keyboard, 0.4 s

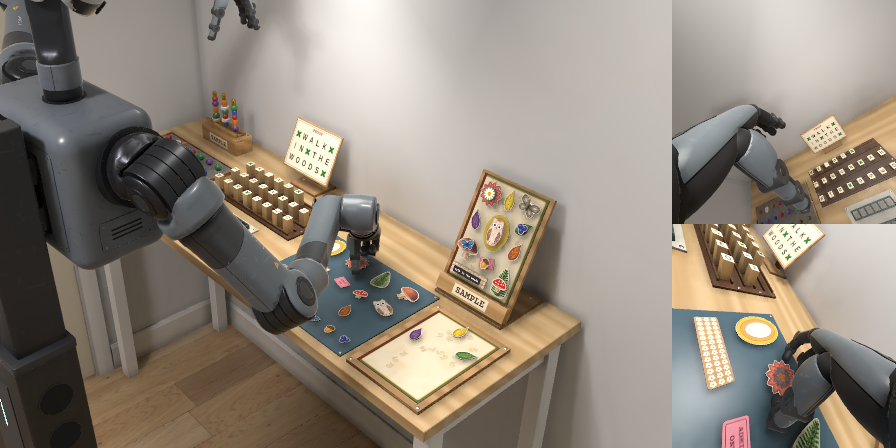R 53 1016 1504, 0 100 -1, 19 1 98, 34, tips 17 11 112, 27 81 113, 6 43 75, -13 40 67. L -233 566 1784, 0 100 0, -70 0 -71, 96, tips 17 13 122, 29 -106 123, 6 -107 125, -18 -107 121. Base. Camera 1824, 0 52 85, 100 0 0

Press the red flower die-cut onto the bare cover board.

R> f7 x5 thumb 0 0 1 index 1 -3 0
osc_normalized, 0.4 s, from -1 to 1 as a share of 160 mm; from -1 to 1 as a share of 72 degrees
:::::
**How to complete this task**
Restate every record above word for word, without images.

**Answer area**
keyboard, 0.4 s

R 53 1016 1504, 0 100 -1, 19 1 98, 34, tips 17 11 112, 27 81 113, 6 43 75, -13 40 67. L -233 566 1784, 0 100 0, -70 0 -71, 96, tips 17 13 122, 29 -106 123, 6 -107 125, -18 -107 121. Base. Camera 1824, 0 52 85, 100 0 0

Press the red flower die-cut onto the bare cover board.

R> f7 x5 thumb 0 0 1 index 1 -3 0
osc_normalized, 0.4 s, from -1 to 1 as a share of 160 mm; from -1 to 1 as a share of 72 degrees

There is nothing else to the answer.